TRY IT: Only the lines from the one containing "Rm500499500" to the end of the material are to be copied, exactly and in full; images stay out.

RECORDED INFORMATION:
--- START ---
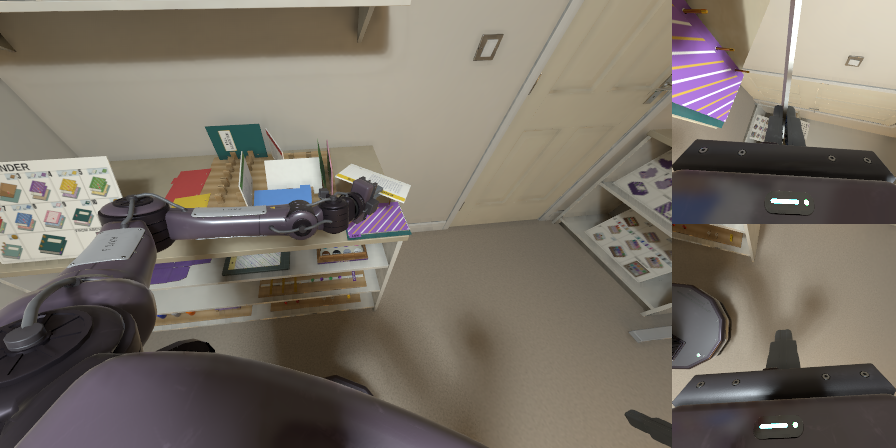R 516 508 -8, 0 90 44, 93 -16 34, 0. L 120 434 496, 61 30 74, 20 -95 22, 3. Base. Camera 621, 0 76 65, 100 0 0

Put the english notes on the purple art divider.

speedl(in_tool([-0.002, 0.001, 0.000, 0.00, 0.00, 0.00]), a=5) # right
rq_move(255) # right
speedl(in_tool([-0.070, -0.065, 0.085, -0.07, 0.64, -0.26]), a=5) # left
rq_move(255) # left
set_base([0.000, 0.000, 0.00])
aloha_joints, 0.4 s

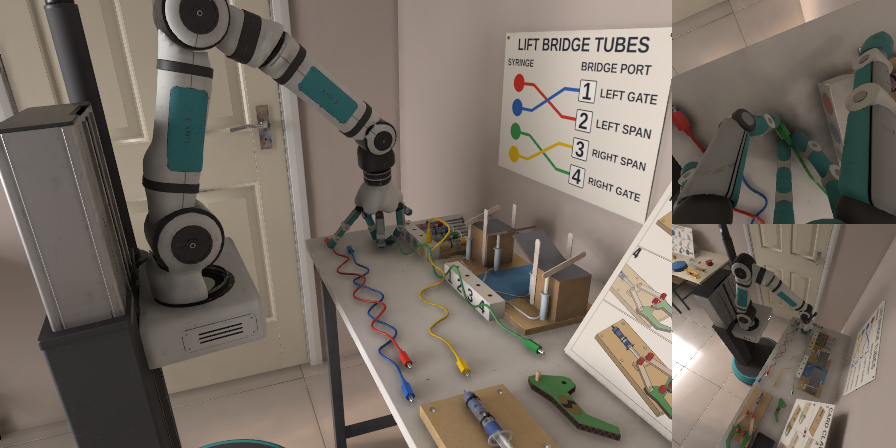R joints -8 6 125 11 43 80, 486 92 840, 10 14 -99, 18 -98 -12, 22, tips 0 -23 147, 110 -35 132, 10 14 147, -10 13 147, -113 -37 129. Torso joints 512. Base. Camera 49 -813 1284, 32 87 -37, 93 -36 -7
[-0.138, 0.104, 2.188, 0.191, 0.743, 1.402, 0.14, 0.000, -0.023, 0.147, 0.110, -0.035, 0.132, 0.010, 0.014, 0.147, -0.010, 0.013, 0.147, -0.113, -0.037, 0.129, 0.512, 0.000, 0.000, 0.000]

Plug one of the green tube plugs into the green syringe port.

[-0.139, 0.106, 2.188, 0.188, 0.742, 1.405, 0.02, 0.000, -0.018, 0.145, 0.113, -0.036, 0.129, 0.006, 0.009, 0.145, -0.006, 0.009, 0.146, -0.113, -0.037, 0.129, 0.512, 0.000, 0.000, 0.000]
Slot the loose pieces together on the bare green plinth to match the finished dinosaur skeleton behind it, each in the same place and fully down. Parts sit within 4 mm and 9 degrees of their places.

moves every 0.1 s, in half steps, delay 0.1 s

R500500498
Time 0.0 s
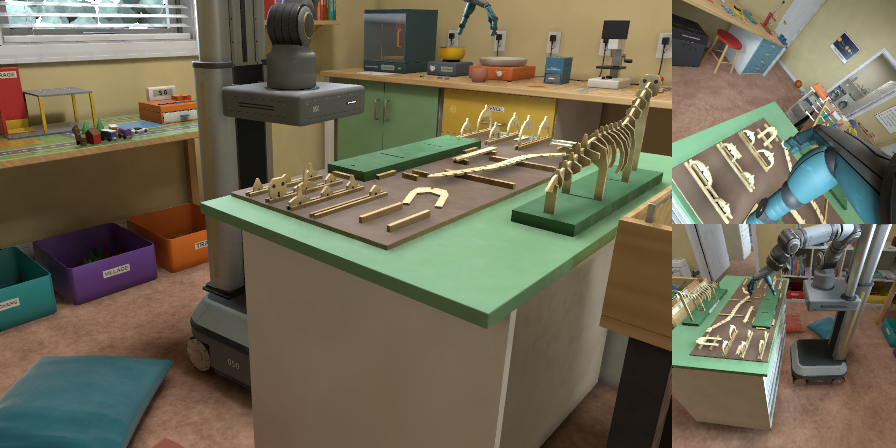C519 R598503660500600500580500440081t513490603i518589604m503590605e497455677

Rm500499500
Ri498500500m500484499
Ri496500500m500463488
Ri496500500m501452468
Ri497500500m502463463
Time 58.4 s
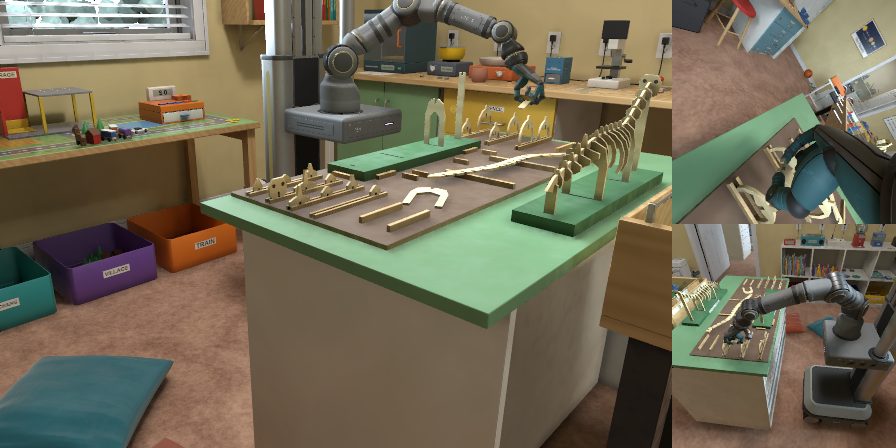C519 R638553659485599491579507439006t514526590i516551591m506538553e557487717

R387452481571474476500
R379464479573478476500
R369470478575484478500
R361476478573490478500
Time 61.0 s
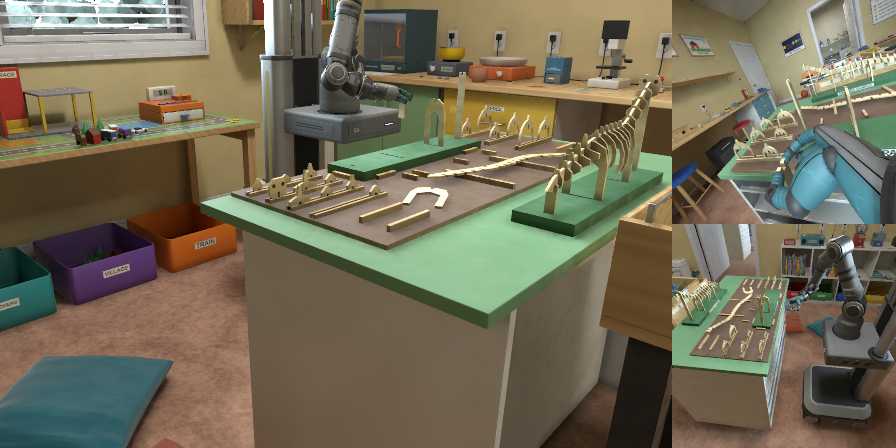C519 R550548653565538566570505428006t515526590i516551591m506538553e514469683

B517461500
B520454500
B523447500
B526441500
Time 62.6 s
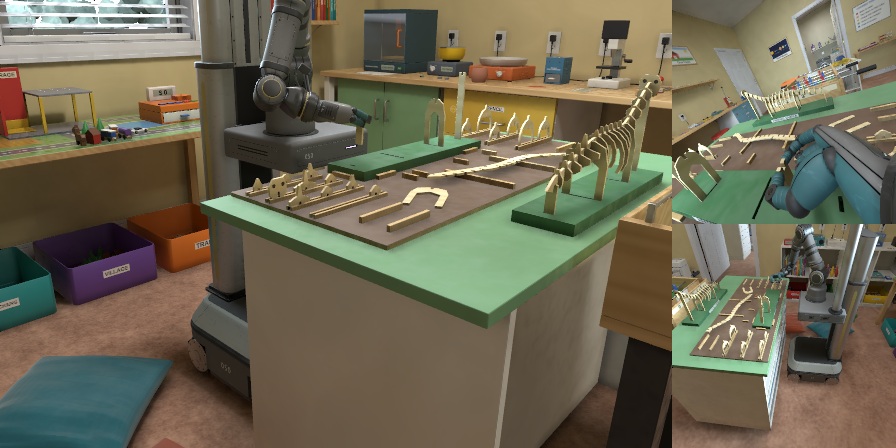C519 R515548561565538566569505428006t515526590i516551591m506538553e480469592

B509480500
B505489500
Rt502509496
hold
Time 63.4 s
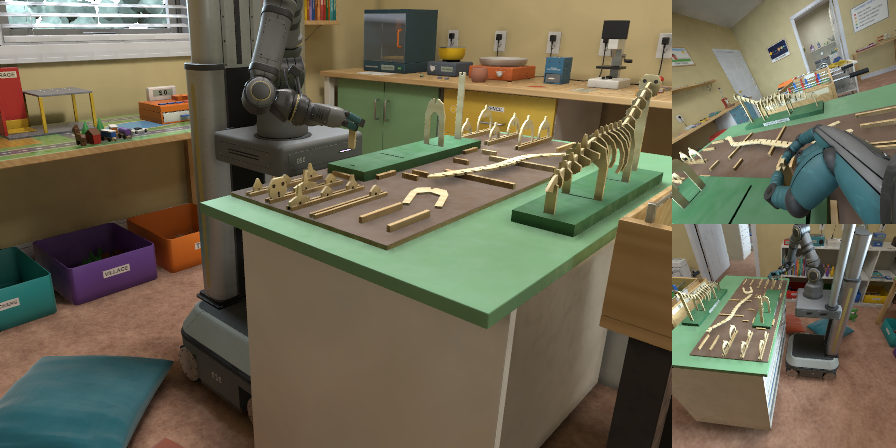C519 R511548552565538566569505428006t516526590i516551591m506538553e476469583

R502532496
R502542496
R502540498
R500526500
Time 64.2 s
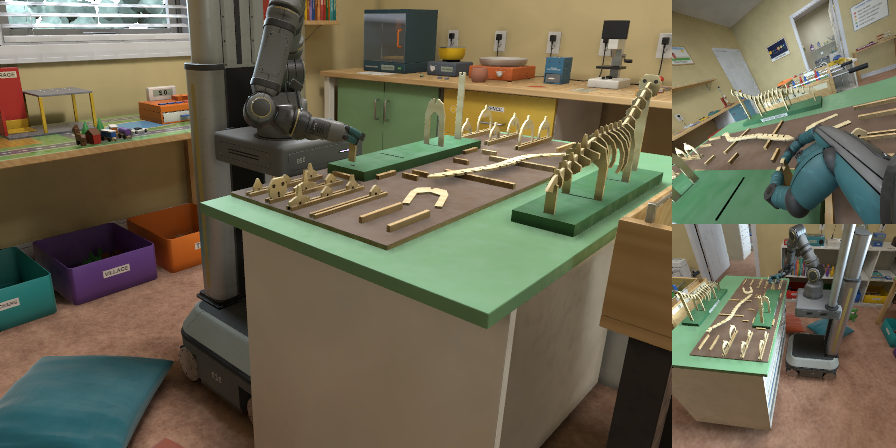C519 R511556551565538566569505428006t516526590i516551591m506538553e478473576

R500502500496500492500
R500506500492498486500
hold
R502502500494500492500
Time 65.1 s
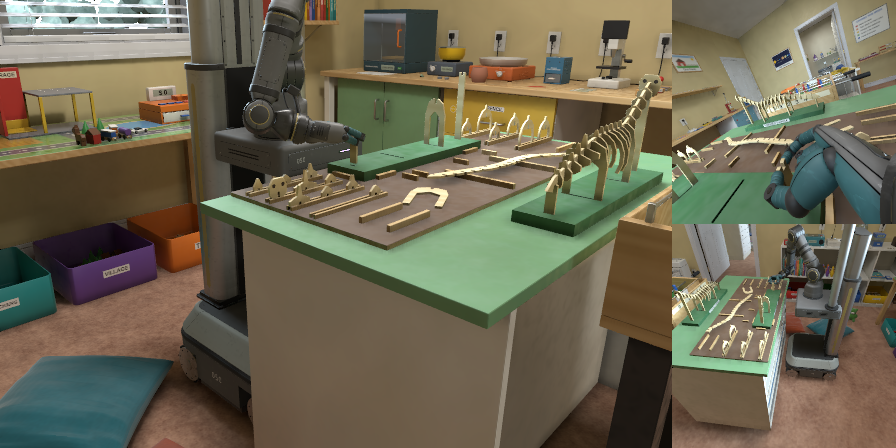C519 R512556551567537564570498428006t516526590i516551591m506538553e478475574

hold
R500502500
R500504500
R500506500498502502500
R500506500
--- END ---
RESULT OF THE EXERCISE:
Rm500499500
Ri498500500m500484499
Ri496500500m500463488
Ri496500500m501452468
Ri497500500m502463463
Time 58.4 s
C519 R638553659485599491579507439006t514526590i516551591m506538553e557487717

R387452481571474476500
R379464479573478476500
R369470478575484478500
R361476478573490478500
Time 61.0 s
C519 R550548653565538566570505428006t515526590i516551591m506538553e514469683

B517461500
B520454500
B523447500
B526441500
Time 62.6 s
C519 R515548561565538566569505428006t515526590i516551591m506538553e480469592

B509480500
B505489500
Rt502509496
hold
Time 63.4 s
C519 R511548552565538566569505428006t516526590i516551591m506538553e476469583

R502532496
R502542496
R502540498
R500526500
Time 64.2 s
C519 R511556551565538566569505428006t516526590i516551591m506538553e478473576

R500502500496500492500
R500506500492498486500
hold
R502502500494500492500
Time 65.1 s
C519 R512556551567537564570498428006t516526590i516551591m506538553e478475574

hold
R500502500
R500504500
R500506500498502502500
R500506500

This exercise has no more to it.